American Banker
To the
Editor:
It was with disappointment that we read your recent articles noting that H&R Block
expects to get a charter soon.
That
federal regulators have given a green light to Block is news to the community
groups that have opposed Block’s plans to establish a federally chartered
savings and loan. In fact, Block is still in the middle of the approval
process.
The
organizations listed below collectively have objected formally to approval of
the pending application. It is our understanding that the Office of Thrift
Supervision believes that sufficient issues have been raised to warrant a formal
meeting to determine whether Block should get a bank charter at all.
Block’s
application for a thrift charter should not be viewed as a done deal. Block has
twice submitted applications for a bank charter, only to withdraw them in light
of the serious concerns consumer groups have raised. This time is no
different.
We hope the
third time is not a charm for Block.

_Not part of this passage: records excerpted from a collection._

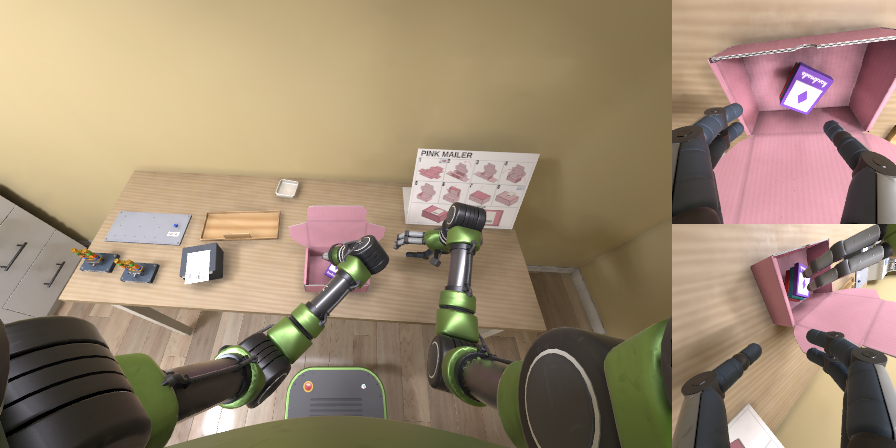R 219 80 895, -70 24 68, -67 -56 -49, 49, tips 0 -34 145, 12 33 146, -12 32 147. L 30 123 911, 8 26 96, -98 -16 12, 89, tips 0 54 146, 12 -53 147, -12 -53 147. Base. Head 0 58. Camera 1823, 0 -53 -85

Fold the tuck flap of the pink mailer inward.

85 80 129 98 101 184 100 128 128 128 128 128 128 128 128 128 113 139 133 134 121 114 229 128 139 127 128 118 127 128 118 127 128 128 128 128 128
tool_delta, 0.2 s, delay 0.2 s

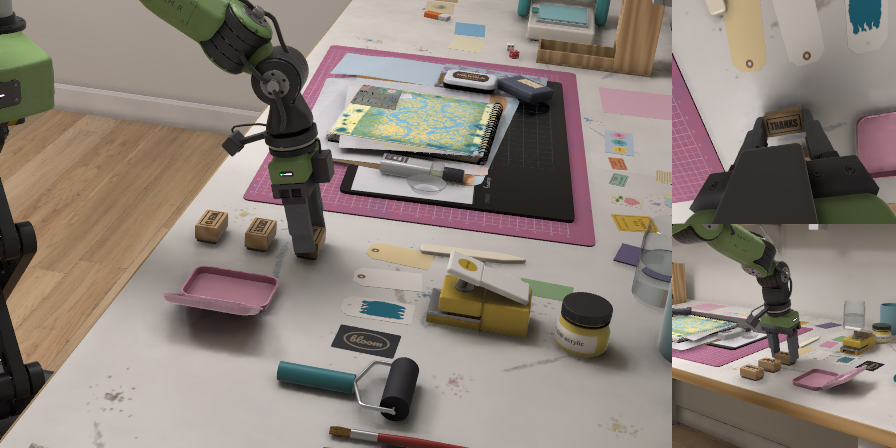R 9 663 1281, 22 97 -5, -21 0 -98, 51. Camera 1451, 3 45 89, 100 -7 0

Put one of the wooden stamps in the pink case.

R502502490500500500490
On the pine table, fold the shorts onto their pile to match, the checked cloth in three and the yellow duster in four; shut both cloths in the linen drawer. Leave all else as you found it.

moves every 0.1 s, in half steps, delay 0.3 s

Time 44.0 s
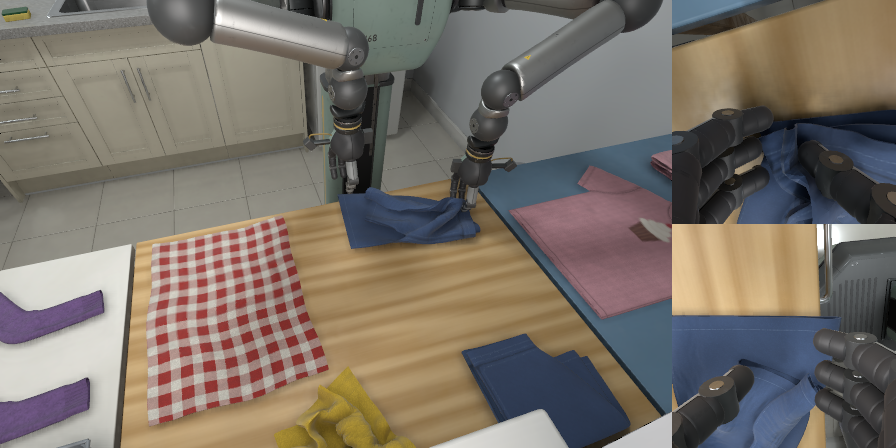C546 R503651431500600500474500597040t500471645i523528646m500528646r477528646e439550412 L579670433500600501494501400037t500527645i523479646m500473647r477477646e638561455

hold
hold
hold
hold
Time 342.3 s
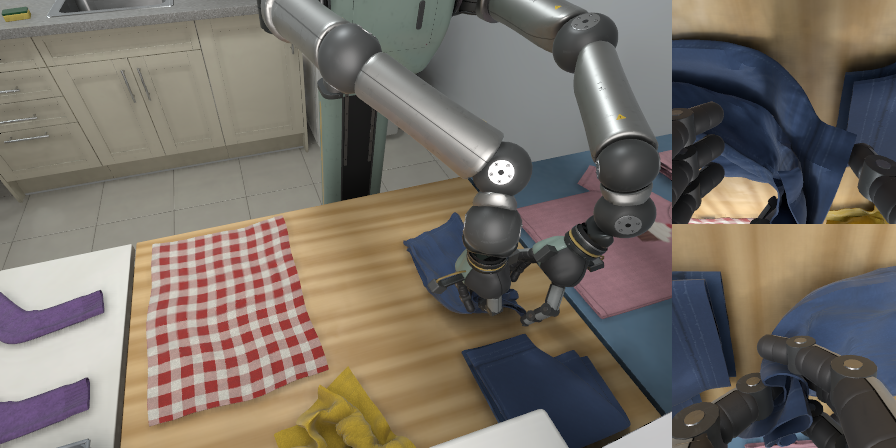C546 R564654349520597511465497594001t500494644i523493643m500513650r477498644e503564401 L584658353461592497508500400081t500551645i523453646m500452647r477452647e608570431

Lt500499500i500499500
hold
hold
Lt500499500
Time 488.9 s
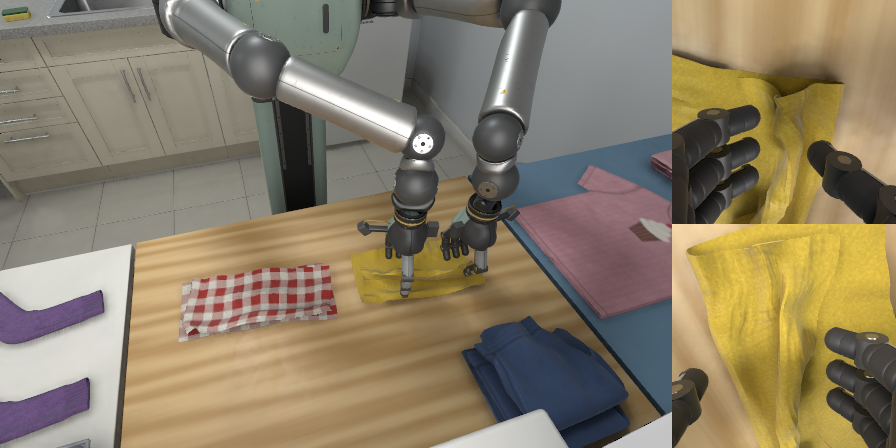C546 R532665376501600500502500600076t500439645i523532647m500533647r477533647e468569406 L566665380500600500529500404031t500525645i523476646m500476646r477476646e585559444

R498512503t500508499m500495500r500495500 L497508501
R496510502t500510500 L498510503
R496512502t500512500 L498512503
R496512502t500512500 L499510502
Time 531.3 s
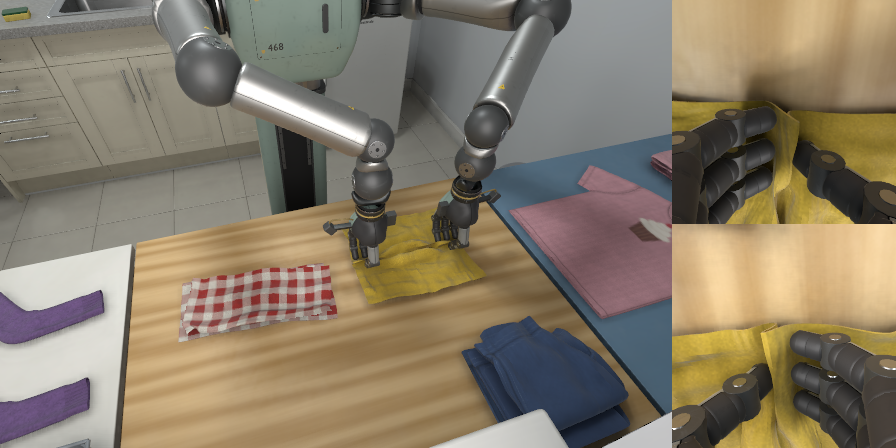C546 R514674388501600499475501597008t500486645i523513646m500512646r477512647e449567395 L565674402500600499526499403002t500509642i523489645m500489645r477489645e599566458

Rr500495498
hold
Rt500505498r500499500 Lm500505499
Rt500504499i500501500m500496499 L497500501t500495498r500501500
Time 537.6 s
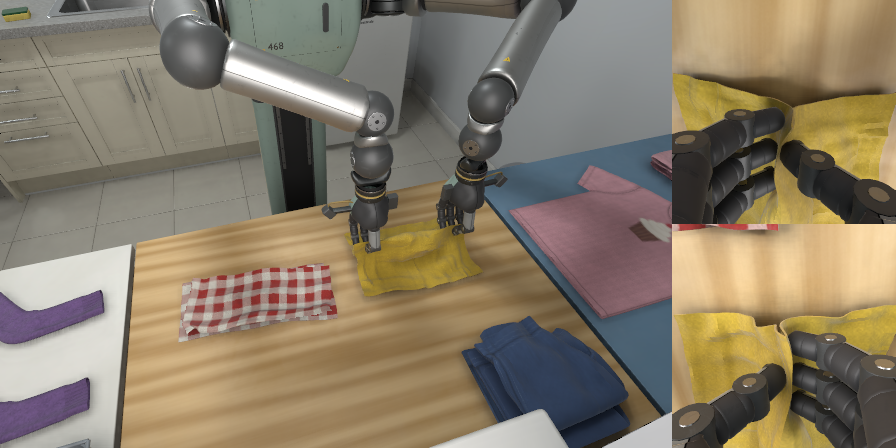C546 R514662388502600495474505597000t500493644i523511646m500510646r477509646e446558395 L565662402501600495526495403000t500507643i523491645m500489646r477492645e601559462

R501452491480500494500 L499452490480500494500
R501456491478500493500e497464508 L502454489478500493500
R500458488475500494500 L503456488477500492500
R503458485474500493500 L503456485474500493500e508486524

That may depend on new OTS Director John
Reich.
Block’s
practices are harmful to low-income communities and communities of color. We
believe that the OTS and the FDIC should not grant approval to Block’s
applications unless Block ceases its harmful
practices:
Block must
cease arranging, marketing, and investing in refund anticipation loans. These
predatory products carry equivalent annual percentage rates of up to 700% and
strip wealth from consumers, especially those with the lowest incomes, who
qualify for the federal earned income tax credit.
To add
insult to injury, Block not only collects fees for arranging these predatory
loans for its clients but also profits by buying up to a 49% stake in the loans.
Block must
commit to specific targets to get its unbanked customers into the account and
savings products that CEO Ernst only hints may be offered by the bank. [“Block
Quits Subprime Price Fight,” Sept. 6, page 1]
Block Bank
must not circumvent the Community Reinvestment Act. Block proposes to take
deposits and offer bank products nationally through its tax-preparation offices
yet reinvest only around its Kansas
City home. This growing trend of evading the CRA through
regulatory smokescreens seriously undermines the goals of community
reinvestment.
Block must
commit to reinvest in all markets where it engages in significant deposit and
lending activity. Further, Block must commit to be evaluated under the lending,
investment, and services tests of the CRA, not the choose-your-own CRA exam that
the OTS has created for large banks.
Block must
engage in responsible lending practices. We believe Block initially sought a
thrift charter to secure OTS preemption protection from state and local
anti-predatory-lending laws for its subprime subsidiary, Option One. Block
should not be allowed to evade state and local laws, especially given its
disparate lending.
More than
half of Block’s mortgage loans to African-Americans in 2004 were over the
federally defined subprime rate spread of 3% over Treasury securities on a first
lien, 5% on a subordinate lien. This rose to over 70% in Missouri, to which Block
is trying to confine its CRA responsibilities.
Block also
remains one of the only financial services companies that does not guarantee a
prime product to prime customers. Block has indicated it might move in this
direction, though the details are not clear.
Block
should end all relationships with check cashers and commit in writing to not
engage in payday lending. Block currently partners with Ace Cash Express to
place check-cashing machines in its tax-prep offices. Banks should not be
engaged in such activities, which also may open the door to abusive
payday-lending practices.
The federal
banking regulators have made this a bad year for communities nationwide,
choosing to water down CRA reinvestment obligations and protect abusive lenders
from state and local legislators and enforcement agents. We hope this
application does not suggest that the regulatory process itself has become a
formality, where regulators go through the motions and make a pretense of
concern for community group input while assuring bank applicants that they will
get approval just in time for tax season.
Kevin Stein, associate
director
Rhea Serna, policy advocate,California Reinvestment Coalition, San Francisco
Jean Ann
Fox, director of consumer protection
Allen Fishbein, director of housing and
credit policy, Consumer Federation of America, Washington
Chi Chi Wu, staff attorney,
National Consumer Law
Center, Boston
Matthew Lee, executive director,
Inner City Press/Fair Finance Watch, Bronx, N.Y.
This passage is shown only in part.